APPLE VALLEY, Minn - On a day that's considered to be the "Super Bowl" of shopping, some Walmart workers warn they'll be walking off the job, including employees in Minnesota.
More than 1,000 protests are planned across the country, from Milwaukee to Chicago and in St. Paul, at the Walmart at 1450 University Avenue in St. Paul, Friday at 11 a.m.
Gabe Teneyuque, 30, an Apple Valley Walmart employee, says he will be among the protesters, as part of the group OUR Walmart, a national organization formed by frustrated workers, and says the planned walk-off isn't about working on Thanksgiving night, but how employees are treated all year long.
He says he took a job in the electronics department last year to help support his parents, but working conditions he encountered were "eye opening." He says many workers are afraid to speak out about their low wages, short hours, and changing schedules.

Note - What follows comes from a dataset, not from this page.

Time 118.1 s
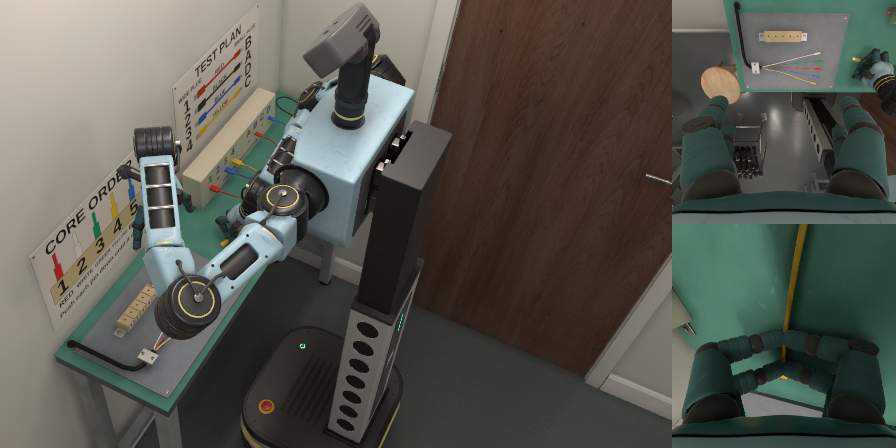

"Everyone goes there because the prices are good, but it's got to come from somewhere and from what I have seen it's not coming from the top," said Teneyuque.
Teneyuque says he earns $9.00 an hour part time, and has been unable to secure a full time position with benefits, and many of his co-workers are in the same situation. This Black Friday, he hopes shoppers will encourage Walmart to improve conditions.
"Just by increasing wages and making health care affordable, Walmart can turn this country around, they have that power, to raise up the poverty level," said Teneyuque. "Something we can live on and be comfortable, not be on food stamps, not having to worry about paying bills and feeding family."
In a statement, Walmart says its' pay and benefit plans are as good or better than retail competitors, including those unionized, and shoppers won't notice any disruptions when doors open at 8 p.m., or at their big electronics event at 10 p.m., and Friday morning kickoff at 5 a.m.
"Black Friday for us is the Superbowl of retail , we have a great plan in place and we don't feel like there is any other retailer set up to win like Walmart," said Sarah Spencer, a Walmart spokesperson offering media an early Black Friday preview at the company's Brooklyn Center store.
"They are nervous and they should be, it's time," said Bernie Hesse, an organizer with the United Food and Commercial Workers Union, Local 1189, the union supporting the Walmart workers in their protests.
"What I would say to folks is, economic choices are moral choices. When you shop not only do you want to get value, but also think about the worker in the store and the value they have," said Hesse.
Walmart filed a complaint with the National Labor Relations Board, claiming that UFCW's involvement in the picketing is illegal.
In an email to KARE 11, Walmart said, "We recognize that not everyone is going to find what they are looking for in their job - that's true of any workplace. The reality is that there are only a handful of associates, at a handful of stores scattered across the country that are participating in these UFCW made for TV events. Most of the numbers of people the UFCW claims at their events aren't even Walmart workers. They are union representatives and other union members. The overwhelming majority of our 1.3 million associates are excited about Black Friday and are ready to serve our customers."
Teneyuque isn't sure what will happen when he walks off the job Friday, but says it's worth the risk.
"The way I see it if a company like Walmart wants you gone, they will find a way, and that is what worries me, but I see the end gain, I see the future and what it can be," he said.